Political

Sir Roger Singleton writes…

Last month I recounted the Home Office’s repeated failures to reply to my letters, including one to Sir Roger Singleton of the Independent Safeguarding Authority which was passed on to them and was about the ISA’s procedures:

[I am concerned by] Paragraph 5.6.1 of “Guidance Notes for Barring Decision Marking Process”, which states in part:

“even where a jury has found someone not guilty of having done something, you must always remember that, at most, this means is that the court did not find that someone did something “beyond a reasonable doubt” (the criminal standard of proof).”

My concern is simply this. When a jury acquits it may do so for all sorts of reasons. One may be that it thinks someone was probably guilty, but not “beyond a reasonable doubt”. But another is that it has decided that there is no credible evidence at all for the case.

Imagine the situation where you have been framed for a criminal act, but the truth comes out in court, the jury is completely convinced that you are innocent and you are acquitted. Can you really, hand on heart, say that in such circumstances you would be quite happy for someone to say that all your acquittal means is that “at most all the court has done is decide you didn’t do it beyond a reasonable doubt”.

Wouldn’t you feel that use of “at most” greatly underplays how you have in fact been fully acquitted, without any doubts?

Sometimes people are wrongly charged and fully, without doubt, acquitted. It is a shame that your guidance is so reluctant to admit that.

Fair dos, the ISA spotted my post, is taking up the correspondence issue with the Home Office and (most importantly) sent me the following response from Sir Roger. It sounds promising about the ISA’s future attitudes towards innocence meaning innocence:

Can I firstly personally apologise for the delay in replying to your email. I am conscious that the ‘why and wherefores’ of the reasons for the delay will be of no interest to you suffice to say that as soon as I became aware of your concerns I have replied.

I think you raise a very valid point and thank you for doing so. The thinking behind our approach to court findings is to ensure where appropriate we consider ‘acquittals’ that may in fact have occurred when (for example) a vulnerable witness finds themselves unable or unwilling to give evidence in court. This is not an unusual occurrence for victims of the types of abuse that the ISA deals with and we think it right that in such cases we should at least consider the evidence available to the prosecution.

Equally, I cannot imagine circumstances where the ISA would take a different view to the court in the circumstances you describe. The court in such circumstance has been unequivocal on their finding of innocence.
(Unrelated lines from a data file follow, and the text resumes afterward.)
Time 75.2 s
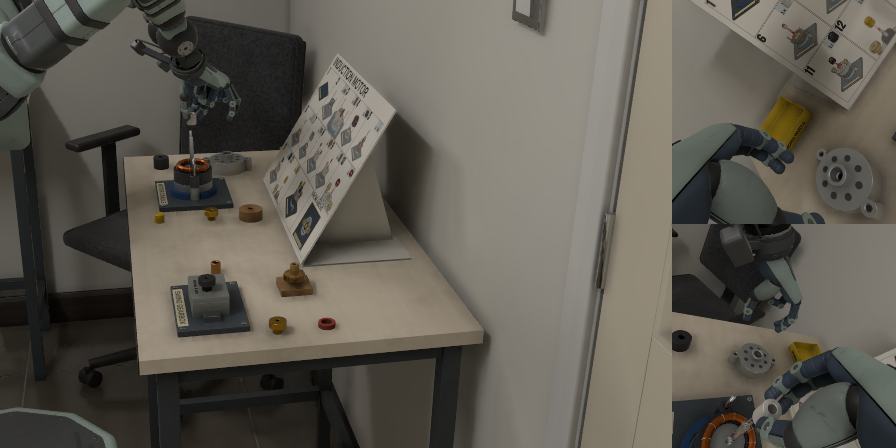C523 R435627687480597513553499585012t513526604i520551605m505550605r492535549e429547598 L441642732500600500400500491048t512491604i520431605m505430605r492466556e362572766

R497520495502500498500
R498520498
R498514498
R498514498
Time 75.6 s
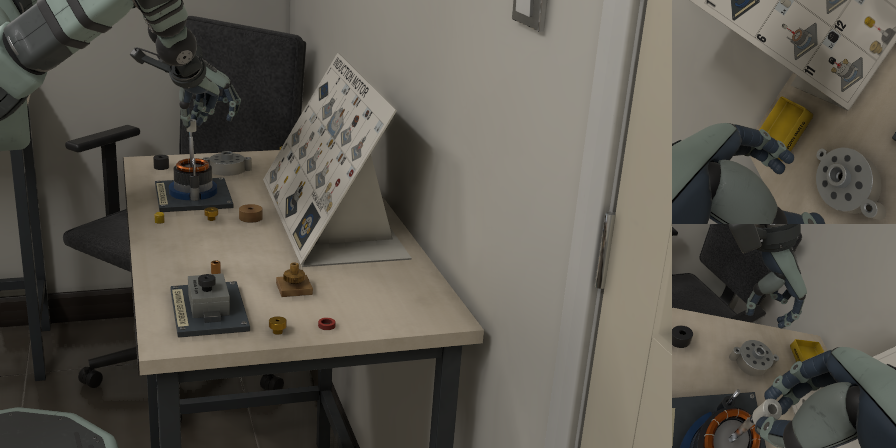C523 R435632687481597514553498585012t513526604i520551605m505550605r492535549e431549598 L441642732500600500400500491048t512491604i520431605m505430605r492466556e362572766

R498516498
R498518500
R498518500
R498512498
In addition, I am sure you are aware that if we are ever considering barring a person then (by law) we have to share with them all the information on which we rely in order that they can make comment.

A decision to treat an acquittal differently (to that of the court) would only be taken in very limited circumstances and always only after the case had been reviewed internally and at a senior level.
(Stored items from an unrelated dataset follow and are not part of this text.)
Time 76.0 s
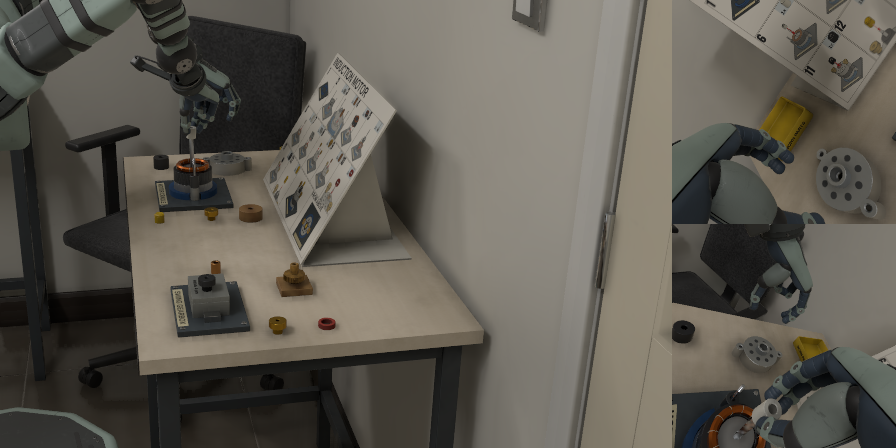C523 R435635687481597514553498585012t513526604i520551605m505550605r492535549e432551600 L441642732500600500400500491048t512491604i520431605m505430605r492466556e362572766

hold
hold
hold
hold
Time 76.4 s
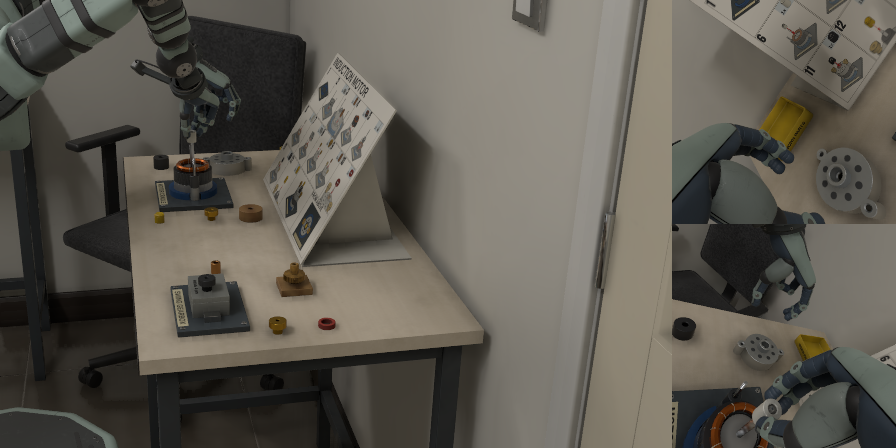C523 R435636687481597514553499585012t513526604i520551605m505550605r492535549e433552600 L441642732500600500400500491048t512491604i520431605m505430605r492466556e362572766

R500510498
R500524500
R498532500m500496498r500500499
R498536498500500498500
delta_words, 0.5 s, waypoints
I take the point entirely about the wording in our caseworker guidance. We are currently reviewing sections of the guidance and I will ensure that your comments are ‘fed into’ that process.

I am grateful for you taking the time to contact me and am pleased that our decision to publicise our guidance notes is also helping us to ‘fine tune’ them.

There’s no doubt that the big issues around the ISA’s existence and method of operation are beyond the reach of an individual letter from A.N.Other member of the public, but as regular readers will know this is by no means the first time when a missive targeting an important matter of specific detail looks to have hit the mark.